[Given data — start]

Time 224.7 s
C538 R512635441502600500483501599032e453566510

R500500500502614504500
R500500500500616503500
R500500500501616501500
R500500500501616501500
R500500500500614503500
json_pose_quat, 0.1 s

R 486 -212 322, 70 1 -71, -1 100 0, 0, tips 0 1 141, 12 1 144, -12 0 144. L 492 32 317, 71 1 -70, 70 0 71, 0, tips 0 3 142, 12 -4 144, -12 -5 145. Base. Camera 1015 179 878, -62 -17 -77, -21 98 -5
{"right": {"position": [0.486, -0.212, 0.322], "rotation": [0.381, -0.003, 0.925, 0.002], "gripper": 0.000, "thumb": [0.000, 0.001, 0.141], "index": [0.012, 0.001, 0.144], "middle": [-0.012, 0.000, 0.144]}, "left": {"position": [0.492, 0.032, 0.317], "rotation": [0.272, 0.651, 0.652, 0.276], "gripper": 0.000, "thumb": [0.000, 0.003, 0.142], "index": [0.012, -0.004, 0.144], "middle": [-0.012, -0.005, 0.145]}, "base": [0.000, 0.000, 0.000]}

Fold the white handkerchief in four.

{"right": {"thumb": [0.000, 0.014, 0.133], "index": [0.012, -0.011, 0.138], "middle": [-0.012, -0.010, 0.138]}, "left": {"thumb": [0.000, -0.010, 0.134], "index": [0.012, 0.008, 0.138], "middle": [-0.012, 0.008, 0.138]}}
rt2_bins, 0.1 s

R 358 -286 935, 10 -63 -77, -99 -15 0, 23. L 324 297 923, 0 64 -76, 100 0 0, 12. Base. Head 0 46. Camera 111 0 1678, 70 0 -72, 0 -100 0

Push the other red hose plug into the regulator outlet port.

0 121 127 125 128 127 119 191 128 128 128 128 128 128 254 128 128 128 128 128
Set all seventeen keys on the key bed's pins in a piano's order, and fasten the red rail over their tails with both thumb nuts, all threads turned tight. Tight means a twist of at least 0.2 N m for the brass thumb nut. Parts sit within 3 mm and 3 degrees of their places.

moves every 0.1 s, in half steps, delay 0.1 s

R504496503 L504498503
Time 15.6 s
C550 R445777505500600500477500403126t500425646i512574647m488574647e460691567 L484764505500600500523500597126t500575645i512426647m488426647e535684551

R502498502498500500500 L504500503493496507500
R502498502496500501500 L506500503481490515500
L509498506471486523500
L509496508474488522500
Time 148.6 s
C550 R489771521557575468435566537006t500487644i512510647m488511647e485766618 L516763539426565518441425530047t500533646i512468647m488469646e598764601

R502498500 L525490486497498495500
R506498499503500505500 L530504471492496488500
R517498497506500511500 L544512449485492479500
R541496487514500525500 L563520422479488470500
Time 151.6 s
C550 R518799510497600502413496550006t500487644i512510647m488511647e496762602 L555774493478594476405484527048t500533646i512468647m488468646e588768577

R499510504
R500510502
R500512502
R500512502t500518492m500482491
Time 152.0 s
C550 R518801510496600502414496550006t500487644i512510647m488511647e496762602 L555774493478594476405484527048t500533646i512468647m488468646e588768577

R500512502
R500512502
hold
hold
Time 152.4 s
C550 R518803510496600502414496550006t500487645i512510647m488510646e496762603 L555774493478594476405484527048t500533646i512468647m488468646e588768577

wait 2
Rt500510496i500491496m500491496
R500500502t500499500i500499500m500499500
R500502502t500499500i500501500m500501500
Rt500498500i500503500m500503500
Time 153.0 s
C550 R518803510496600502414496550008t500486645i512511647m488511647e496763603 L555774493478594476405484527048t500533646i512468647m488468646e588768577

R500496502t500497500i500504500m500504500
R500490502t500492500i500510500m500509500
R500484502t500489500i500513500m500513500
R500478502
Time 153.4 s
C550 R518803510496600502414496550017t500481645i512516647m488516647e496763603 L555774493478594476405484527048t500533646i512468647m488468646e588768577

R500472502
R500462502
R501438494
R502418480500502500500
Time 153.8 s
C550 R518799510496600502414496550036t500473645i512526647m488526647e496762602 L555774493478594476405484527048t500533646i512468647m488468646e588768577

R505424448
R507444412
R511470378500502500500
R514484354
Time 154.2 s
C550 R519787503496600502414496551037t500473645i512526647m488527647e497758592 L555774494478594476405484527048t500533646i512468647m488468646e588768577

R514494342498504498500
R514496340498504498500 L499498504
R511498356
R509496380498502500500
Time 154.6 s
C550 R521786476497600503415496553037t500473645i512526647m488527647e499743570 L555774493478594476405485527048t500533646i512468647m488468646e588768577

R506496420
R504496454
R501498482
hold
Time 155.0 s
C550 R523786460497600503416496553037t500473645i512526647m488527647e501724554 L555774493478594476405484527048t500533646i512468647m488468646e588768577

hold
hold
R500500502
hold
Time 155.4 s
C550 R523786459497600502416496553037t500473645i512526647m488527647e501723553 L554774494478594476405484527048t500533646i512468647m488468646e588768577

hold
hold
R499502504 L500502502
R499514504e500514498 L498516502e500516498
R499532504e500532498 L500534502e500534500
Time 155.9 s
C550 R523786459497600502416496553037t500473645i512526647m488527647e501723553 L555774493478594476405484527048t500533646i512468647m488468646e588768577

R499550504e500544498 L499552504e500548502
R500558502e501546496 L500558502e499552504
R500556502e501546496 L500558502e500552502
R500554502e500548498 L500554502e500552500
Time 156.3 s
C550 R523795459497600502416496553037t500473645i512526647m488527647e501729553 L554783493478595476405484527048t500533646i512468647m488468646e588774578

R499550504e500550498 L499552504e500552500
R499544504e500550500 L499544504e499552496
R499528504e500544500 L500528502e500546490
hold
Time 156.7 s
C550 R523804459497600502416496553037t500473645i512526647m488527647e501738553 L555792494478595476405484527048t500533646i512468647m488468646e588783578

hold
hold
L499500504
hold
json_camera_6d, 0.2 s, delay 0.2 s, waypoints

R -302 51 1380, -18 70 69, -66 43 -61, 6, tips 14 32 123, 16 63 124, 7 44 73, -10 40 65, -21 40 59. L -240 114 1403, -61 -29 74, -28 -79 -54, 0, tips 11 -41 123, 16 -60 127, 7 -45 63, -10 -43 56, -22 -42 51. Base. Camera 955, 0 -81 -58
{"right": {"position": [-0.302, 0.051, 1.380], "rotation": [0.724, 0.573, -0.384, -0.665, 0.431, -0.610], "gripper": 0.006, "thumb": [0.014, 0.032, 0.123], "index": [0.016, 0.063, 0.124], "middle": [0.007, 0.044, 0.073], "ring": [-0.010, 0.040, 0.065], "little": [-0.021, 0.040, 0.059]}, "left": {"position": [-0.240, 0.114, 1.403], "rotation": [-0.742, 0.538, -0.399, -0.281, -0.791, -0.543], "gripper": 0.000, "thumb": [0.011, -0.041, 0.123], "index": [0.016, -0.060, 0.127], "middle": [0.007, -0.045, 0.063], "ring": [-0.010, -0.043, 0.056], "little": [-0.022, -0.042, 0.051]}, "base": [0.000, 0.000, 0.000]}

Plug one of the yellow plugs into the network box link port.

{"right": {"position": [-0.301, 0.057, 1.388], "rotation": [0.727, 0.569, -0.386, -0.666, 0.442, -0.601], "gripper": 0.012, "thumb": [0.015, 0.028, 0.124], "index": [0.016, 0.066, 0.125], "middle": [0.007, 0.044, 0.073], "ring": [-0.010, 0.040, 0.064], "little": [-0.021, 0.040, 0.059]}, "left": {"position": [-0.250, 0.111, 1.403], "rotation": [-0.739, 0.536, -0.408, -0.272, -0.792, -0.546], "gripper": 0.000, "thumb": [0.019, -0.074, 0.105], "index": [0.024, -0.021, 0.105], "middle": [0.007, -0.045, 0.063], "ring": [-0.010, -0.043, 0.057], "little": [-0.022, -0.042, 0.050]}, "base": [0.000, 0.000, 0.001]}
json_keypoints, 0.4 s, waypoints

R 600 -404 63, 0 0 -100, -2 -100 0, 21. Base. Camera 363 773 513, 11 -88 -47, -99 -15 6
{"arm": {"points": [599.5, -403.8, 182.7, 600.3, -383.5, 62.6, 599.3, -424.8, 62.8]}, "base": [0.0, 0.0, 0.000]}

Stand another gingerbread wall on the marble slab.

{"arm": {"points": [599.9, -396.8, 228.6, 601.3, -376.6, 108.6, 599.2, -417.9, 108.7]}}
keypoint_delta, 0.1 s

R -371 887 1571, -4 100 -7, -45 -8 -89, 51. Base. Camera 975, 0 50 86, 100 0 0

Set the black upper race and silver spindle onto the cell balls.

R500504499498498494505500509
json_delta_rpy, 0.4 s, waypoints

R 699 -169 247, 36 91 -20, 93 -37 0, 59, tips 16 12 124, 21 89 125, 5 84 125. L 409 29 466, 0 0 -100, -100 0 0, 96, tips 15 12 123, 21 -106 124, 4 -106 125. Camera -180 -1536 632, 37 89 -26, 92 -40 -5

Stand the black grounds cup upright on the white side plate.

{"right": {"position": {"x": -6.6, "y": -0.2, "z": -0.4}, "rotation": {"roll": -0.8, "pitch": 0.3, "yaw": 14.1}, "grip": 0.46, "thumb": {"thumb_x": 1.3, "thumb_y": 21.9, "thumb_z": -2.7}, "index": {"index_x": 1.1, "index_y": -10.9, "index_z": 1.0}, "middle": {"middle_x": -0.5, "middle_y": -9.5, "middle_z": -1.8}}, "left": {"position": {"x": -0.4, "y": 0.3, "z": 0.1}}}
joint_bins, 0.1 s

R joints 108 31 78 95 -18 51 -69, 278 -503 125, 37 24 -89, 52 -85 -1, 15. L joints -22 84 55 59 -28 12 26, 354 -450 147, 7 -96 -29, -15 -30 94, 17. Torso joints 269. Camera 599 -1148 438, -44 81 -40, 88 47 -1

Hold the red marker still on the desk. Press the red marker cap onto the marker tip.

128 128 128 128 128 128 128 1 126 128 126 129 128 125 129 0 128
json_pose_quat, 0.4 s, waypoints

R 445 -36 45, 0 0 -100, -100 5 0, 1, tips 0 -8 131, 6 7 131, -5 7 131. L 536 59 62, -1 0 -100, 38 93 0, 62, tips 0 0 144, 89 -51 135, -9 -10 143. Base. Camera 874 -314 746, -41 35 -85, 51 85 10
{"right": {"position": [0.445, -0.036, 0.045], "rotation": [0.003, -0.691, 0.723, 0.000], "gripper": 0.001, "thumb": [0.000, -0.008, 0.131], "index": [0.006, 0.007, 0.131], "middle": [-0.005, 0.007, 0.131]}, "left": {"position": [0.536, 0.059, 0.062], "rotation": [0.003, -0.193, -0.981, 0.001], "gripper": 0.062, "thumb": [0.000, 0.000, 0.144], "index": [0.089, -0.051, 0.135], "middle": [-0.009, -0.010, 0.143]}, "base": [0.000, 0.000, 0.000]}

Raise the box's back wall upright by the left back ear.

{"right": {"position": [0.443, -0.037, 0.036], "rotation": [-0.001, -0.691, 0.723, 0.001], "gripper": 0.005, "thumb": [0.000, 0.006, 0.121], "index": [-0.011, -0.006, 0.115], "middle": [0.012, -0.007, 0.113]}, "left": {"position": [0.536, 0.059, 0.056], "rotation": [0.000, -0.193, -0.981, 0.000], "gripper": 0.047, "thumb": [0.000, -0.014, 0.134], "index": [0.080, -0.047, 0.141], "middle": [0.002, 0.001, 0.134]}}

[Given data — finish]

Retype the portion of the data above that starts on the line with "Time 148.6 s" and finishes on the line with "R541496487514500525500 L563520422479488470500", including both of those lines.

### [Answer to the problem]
Time 148.6 s
C550 R489771521557575468435566537006t500487644i512510647m488511647e485766618 L516763539426565518441425530047t500533646i512468647m488469646e598764601

R502498500 L525490486497498495500
R506498499503500505500 L530504471492496488500
R517498497506500511500 L544512449485492479500
R541496487514500525500 L563520422479488470500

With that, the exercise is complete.